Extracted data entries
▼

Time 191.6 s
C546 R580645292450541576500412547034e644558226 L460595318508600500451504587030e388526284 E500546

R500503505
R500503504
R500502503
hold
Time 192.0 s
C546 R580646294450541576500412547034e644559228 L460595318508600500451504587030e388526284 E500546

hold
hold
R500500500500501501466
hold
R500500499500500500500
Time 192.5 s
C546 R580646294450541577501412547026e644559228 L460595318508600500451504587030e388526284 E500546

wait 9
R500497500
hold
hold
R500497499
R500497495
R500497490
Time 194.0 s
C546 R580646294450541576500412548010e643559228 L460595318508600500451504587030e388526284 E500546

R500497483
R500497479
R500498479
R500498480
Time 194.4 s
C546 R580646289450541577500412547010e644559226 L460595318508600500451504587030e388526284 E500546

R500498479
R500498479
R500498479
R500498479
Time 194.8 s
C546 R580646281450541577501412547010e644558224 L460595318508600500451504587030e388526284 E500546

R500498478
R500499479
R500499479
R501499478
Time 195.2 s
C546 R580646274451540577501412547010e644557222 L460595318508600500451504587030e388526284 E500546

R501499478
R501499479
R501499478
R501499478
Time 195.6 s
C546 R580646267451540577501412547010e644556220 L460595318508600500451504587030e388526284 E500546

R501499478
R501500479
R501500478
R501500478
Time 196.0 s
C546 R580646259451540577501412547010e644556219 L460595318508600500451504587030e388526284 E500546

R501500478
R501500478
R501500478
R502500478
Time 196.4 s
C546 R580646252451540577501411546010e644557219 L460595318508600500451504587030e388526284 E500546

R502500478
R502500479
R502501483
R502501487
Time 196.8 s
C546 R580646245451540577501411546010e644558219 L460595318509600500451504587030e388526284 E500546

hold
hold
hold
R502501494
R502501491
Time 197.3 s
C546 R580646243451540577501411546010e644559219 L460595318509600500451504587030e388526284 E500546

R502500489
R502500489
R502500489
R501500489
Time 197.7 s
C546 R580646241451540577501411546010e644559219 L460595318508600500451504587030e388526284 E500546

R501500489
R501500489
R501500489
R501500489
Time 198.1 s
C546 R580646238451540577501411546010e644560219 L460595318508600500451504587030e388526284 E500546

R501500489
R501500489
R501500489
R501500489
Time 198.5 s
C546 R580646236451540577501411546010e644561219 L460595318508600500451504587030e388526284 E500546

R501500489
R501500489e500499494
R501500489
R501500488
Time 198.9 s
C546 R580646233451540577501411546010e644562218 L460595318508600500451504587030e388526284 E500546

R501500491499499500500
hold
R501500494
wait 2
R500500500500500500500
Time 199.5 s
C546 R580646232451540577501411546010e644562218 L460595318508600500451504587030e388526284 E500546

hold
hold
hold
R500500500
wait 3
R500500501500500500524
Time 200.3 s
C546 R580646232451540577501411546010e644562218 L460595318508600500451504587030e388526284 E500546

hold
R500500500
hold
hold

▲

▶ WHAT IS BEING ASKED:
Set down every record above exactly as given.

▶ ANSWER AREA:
Time 191.6 s
C546 R580645292450541576500412547034e644558226 L460595318508600500451504587030e388526284 E500546

R500503505
R500503504
R500502503
hold
Time 192.0 s
C546 R580646294450541576500412547034e644559228 L460595318508600500451504587030e388526284 E500546

hold
hold
R500500500500501501466
hold
R500500499500500500500
Time 192.5 s
C546 R580646294450541577501412547026e644559228 L460595318508600500451504587030e388526284 E500546

wait 9
R500497500
hold
hold
R500497499
R500497495
R500497490
Time 194.0 s
C546 R580646294450541576500412548010e643559228 L460595318508600500451504587030e388526284 E500546

R500497483
R500497479
R500498479
R500498480
Time 194.4 s
C546 R580646289450541577500412547010e644559226 L460595318508600500451504587030e388526284 E500546

R500498479
R500498479
R500498479
R500498479
Time 194.8 s
C546 R580646281450541577501412547010e644558224 L460595318508600500451504587030e388526284 E500546

R500498478
R500499479
R500499479
R501499478
Time 195.2 s
C546 R580646274451540577501412547010e644557222 L460595318508600500451504587030e388526284 E500546

R501499478
R501499479
R501499478
R501499478
Time 195.6 s
C546 R580646267451540577501412547010e644556220 L460595318508600500451504587030e388526284 E500546

R501499478
R501500479
R501500478
R501500478
Time 196.0 s
C546 R580646259451540577501412547010e644556219 L460595318508600500451504587030e388526284 E500546

R501500478
R501500478
R501500478
R502500478
Time 196.4 s
C546 R580646252451540577501411546010e644557219 L460595318508600500451504587030e388526284 E500546

R502500478
R502500479
R502501483
R502501487
Time 196.8 s
C546 R580646245451540577501411546010e644558219 L460595318509600500451504587030e388526284 E500546

hold
hold
hold
R502501494
R502501491
Time 197.3 s
C546 R580646243451540577501411546010e644559219 L460595318509600500451504587030e388526284 E500546

R502500489
R502500489
R502500489
R501500489
Time 197.7 s
C546 R580646241451540577501411546010e644559219 L460595318508600500451504587030e388526284 E500546

R501500489
R501500489
R501500489
R501500489
Time 198.1 s
C546 R580646238451540577501411546010e644560219 L460595318508600500451504587030e388526284 E500546

R501500489
R501500489
R501500489
R501500489
Time 198.5 s
C546 R580646236451540577501411546010e644561219 L460595318508600500451504587030e388526284 E500546

R501500489
R501500489e500499494
R501500489
R501500488
Time 198.9 s
C546 R580646233451540577501411546010e644562218 L460595318508600500451504587030e388526284 E500546

R501500491499499500500
hold
R501500494
wait 2
R500500500500500500500
Time 199.5 s
C546 R580646232451540577501411546010e644562218 L460595318508600500451504587030e388526284 E500546

hold
hold
hold
R500500500
wait 3
R500500501500500500524
Time 200.3 s
C546 R580646232451540577501411546010e644562218 L460595318508600500451504587030e388526284 E500546

hold
R500500500
hold
hold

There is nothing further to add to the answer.